In de vorige blogs beschreef ik hiervoor een aantal mogelijk bruikbare technieken, maar bovenal een houding. Het uitproberen hoe we dingen anders kunnen doen op basis van inclusiviteit kan alleen als we toegewijd en nieuwsgierig zijn, en respect hebben voor een ieder die en voor alles dat bij het proces betrokken is; het is een kwetsbaar proces van openstellen, van geven en ontvangen. En die kwetsbaarheid zal het in eerste instantie altijd verliezen van gewelddadige uitdagingen; dat is immers de eigenschap van kwetsbaarheid. Ooit heb ik dit meegemaakt toen een van de aan Klangraum deelnemende componisten een experiment voorstelde, dat er – zoals ik het nu zie – eigenlijk op gericht was om de rekbaarheid, de tolerantie van inclusiviteit als principe te testen. Het resultaat was dat één van de participerende aanwezigen zich zodanig begon te uiten, dat veel andere deelnemers aan het experiment bang werden en de performance verlieten.

Meer dan ooit leerde ik toen, dat non-intentioneel theater vraagt om een houding van gezamenlijke verantwoordelijkheid en zorgzaamheid van alle deelnemenden voor alle deelnemenden; dat kwetsbaarheid een andere taal spreekt dan die van winnen of verliezen. 

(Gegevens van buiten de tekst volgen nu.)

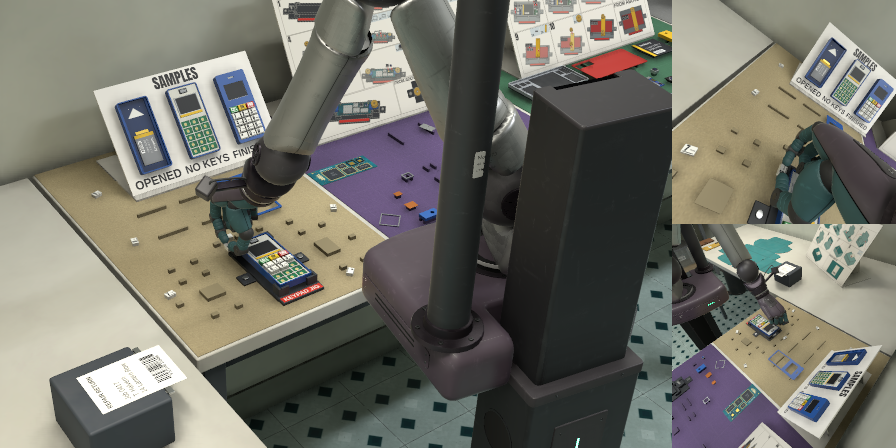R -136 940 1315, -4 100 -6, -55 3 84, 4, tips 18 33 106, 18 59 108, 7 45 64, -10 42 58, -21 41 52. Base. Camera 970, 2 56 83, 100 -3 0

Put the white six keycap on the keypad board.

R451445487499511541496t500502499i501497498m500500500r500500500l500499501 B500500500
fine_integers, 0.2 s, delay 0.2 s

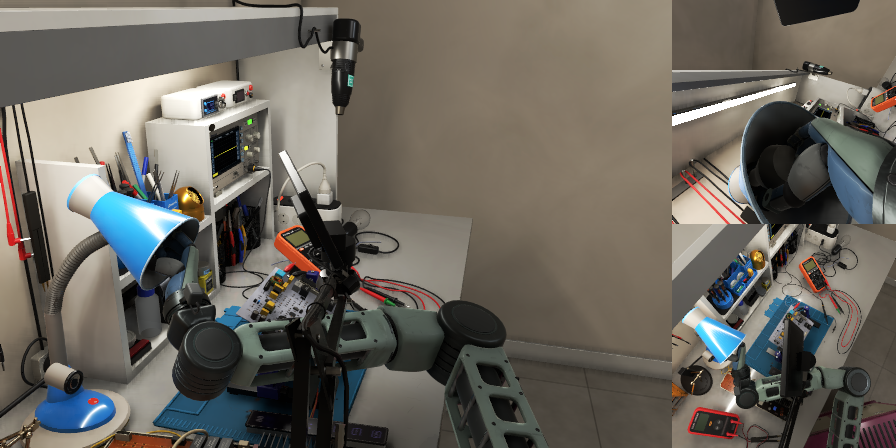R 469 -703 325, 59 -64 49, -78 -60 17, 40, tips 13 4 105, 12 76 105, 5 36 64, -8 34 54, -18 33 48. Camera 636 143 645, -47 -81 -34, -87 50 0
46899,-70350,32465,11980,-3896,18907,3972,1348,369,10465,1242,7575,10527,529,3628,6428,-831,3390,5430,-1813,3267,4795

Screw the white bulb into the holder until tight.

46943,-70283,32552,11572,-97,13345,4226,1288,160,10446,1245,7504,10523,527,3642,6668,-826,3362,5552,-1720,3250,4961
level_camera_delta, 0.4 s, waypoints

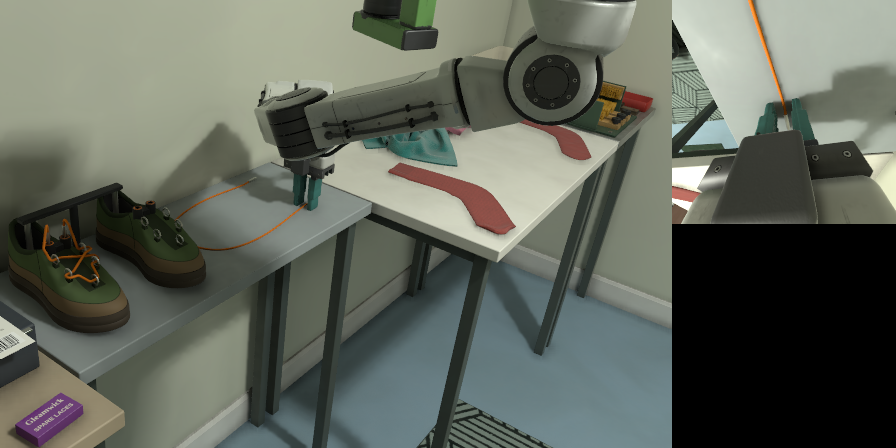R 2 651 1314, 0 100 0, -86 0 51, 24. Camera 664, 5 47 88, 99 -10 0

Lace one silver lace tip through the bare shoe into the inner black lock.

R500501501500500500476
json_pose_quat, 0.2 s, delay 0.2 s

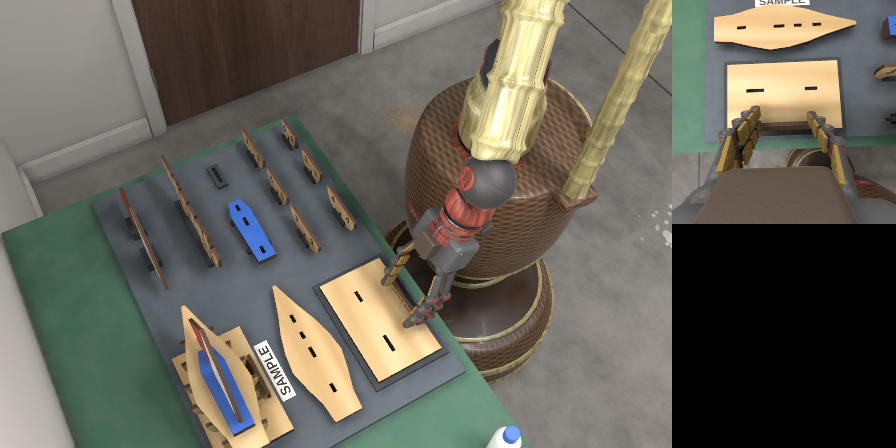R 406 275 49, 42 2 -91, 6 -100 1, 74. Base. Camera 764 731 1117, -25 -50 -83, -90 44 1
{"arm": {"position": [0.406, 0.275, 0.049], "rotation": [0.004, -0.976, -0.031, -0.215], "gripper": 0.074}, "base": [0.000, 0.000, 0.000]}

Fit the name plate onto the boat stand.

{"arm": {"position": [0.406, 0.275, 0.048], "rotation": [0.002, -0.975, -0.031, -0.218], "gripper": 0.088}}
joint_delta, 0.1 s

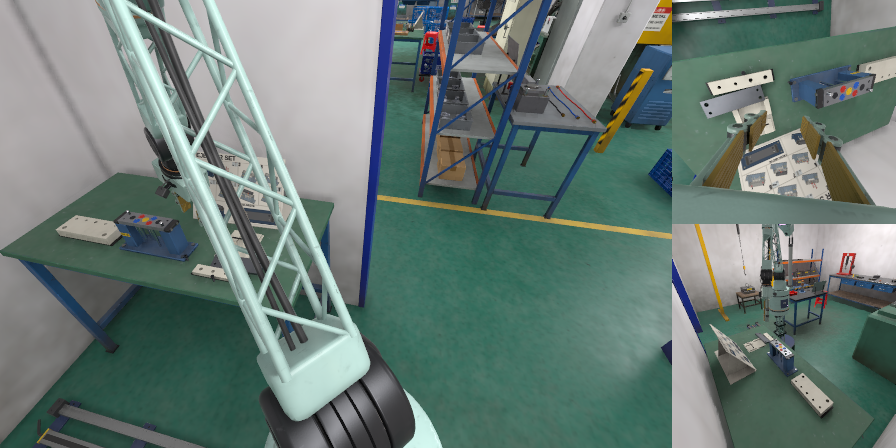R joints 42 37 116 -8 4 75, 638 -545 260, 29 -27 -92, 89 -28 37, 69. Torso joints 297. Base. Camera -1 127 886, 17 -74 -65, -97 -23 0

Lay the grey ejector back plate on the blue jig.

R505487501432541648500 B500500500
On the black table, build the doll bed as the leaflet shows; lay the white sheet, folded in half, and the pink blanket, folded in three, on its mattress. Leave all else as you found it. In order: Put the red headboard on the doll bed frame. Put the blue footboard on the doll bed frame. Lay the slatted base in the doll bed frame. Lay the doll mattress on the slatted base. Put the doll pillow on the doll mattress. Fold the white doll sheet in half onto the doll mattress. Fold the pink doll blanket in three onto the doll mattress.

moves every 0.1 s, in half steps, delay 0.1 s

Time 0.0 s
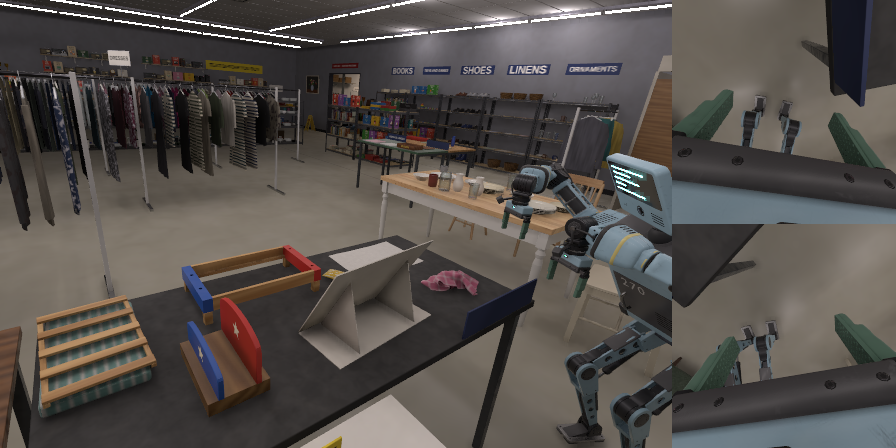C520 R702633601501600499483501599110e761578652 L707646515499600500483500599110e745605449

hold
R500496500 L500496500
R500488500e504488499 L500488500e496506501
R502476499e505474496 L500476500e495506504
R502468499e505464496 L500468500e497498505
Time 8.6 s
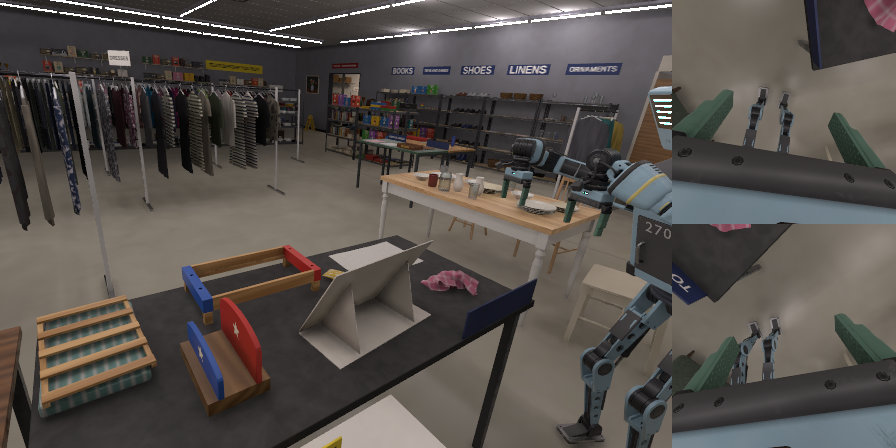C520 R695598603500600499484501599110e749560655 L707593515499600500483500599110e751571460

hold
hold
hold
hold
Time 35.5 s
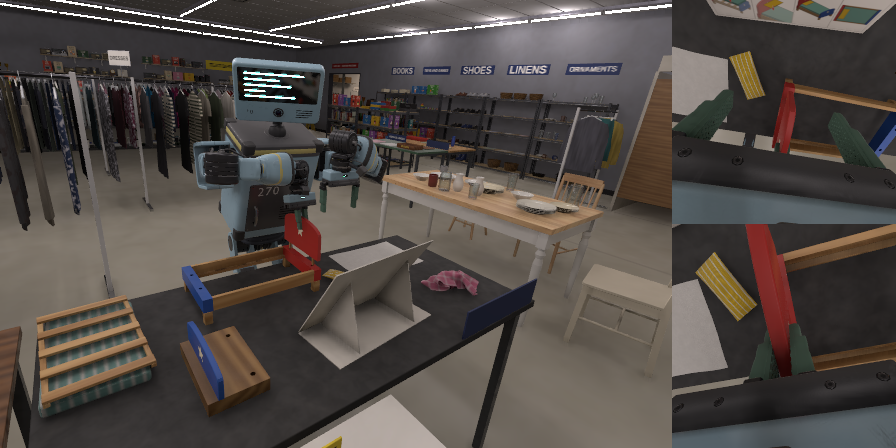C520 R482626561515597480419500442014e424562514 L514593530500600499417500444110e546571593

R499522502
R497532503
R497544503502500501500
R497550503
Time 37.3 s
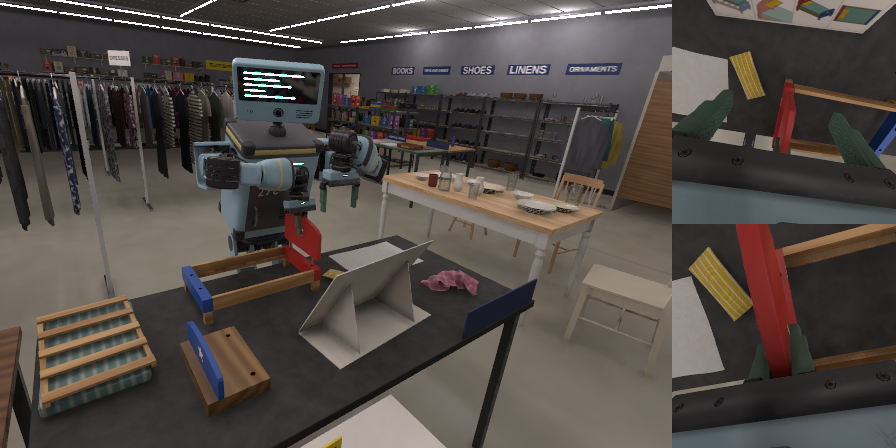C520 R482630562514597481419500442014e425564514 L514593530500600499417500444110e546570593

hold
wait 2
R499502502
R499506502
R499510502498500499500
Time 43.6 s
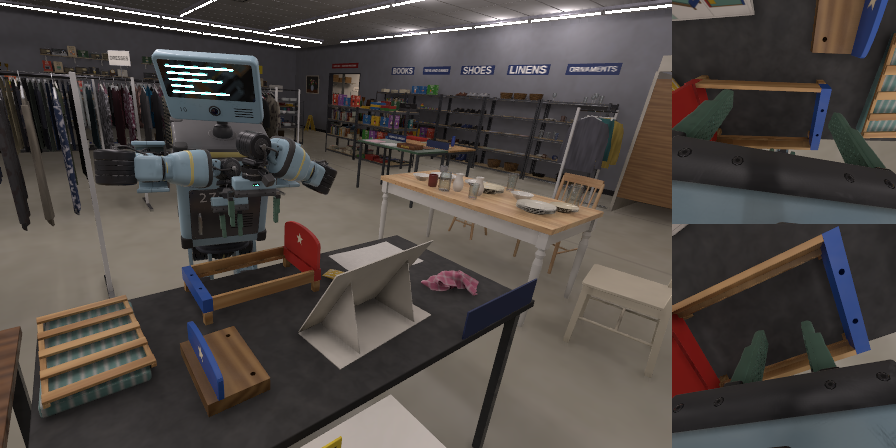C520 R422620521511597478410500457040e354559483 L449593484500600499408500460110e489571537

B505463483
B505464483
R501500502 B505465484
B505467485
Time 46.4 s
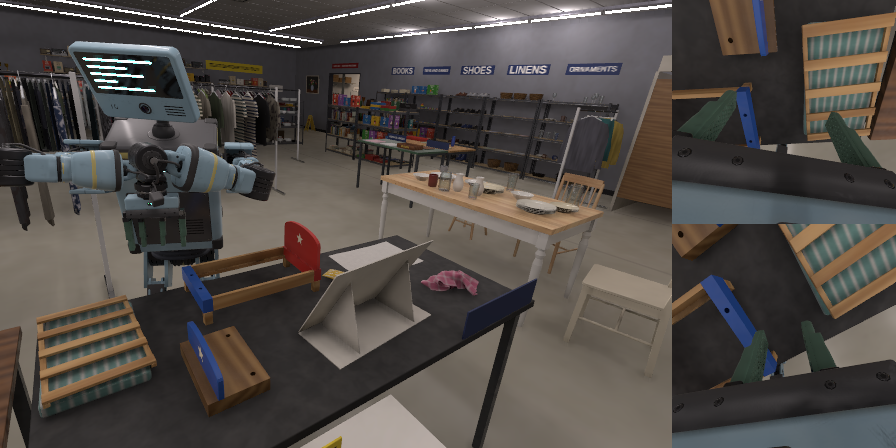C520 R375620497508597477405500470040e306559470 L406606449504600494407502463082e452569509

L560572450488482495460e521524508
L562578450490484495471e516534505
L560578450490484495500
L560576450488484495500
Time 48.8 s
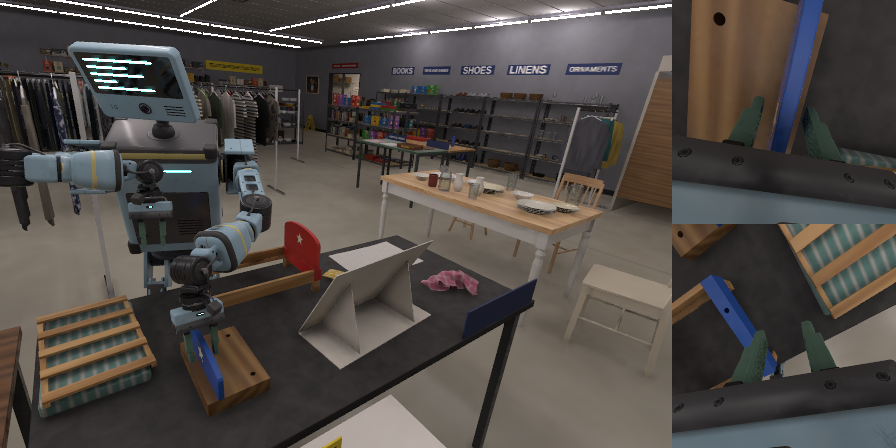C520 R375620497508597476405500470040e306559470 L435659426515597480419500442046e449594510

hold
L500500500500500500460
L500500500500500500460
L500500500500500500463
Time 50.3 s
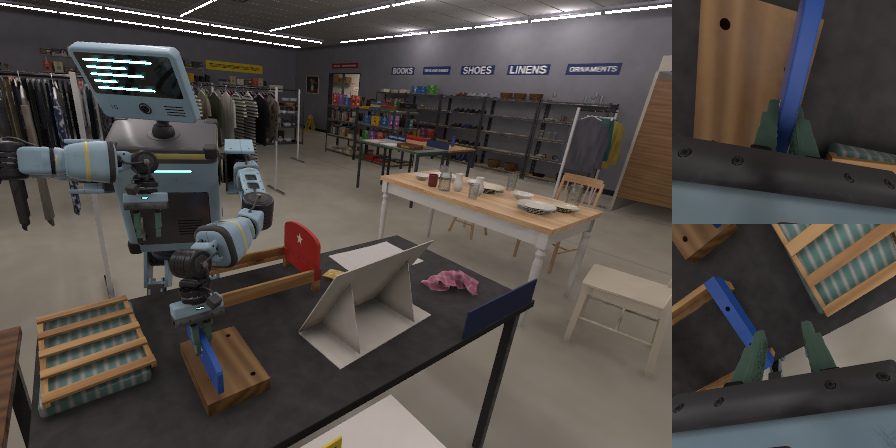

Het volgende bericht dat componist Antoine Beuger op 19 juni 2020 op zijn Facebook tijdlijn plaatste n.a.v. de Corona-crisis draag ik graag met me mee:

‘It is a time of deep engagement with creation in every sense of the word: with being a creature in this world of creatures and finding ways to continue being part of it as creatively as possible in the midst of powerlessness, inner and outer surveillance, desiccation and asphyxiation; finding ways to connect, to enact and embody our deep entanglement with each other and everything else on this earth in the midst of a huge push to do the opposite: disconnect, isolate, surrender cheerfully to a high-tech dystopia of touch free ‘communication’ and ‘access’, of remote teaching and learning, of telehealth, all worshipped as the pinnacle of human civilisation or, even more obscenely, evolution.
This is nothing else than another huge move to keep capitalism ‘alive’, while killing or maybe even worse, zombifying us and our planet, turning it into the desolate planet of the living dead.
But we are not surrendering, we are not dying, we are not worshipping a new world of high tech blessings!
More than ever, we are dreaming, creating, caring, loving, enjoying, communising, imagining how we can do things differently. We are not letting ourselves be imprisoned in the prose of whatever ‘new normality’, we are more inventive than ever in finding ways to “dwell in possibility” (Emily Dickinson), “to find and create interstices and to crack them up” (John Holloway), to “walk through the portal lightly, with little luggage, ready to imagine another world and ready to fight for it” (Arundhati Roy), “In a spiral dance, retrieving the touch, the embodied relationality, the good of what was — while insisting upon the chance of something new, something better” (Catherine Keller).’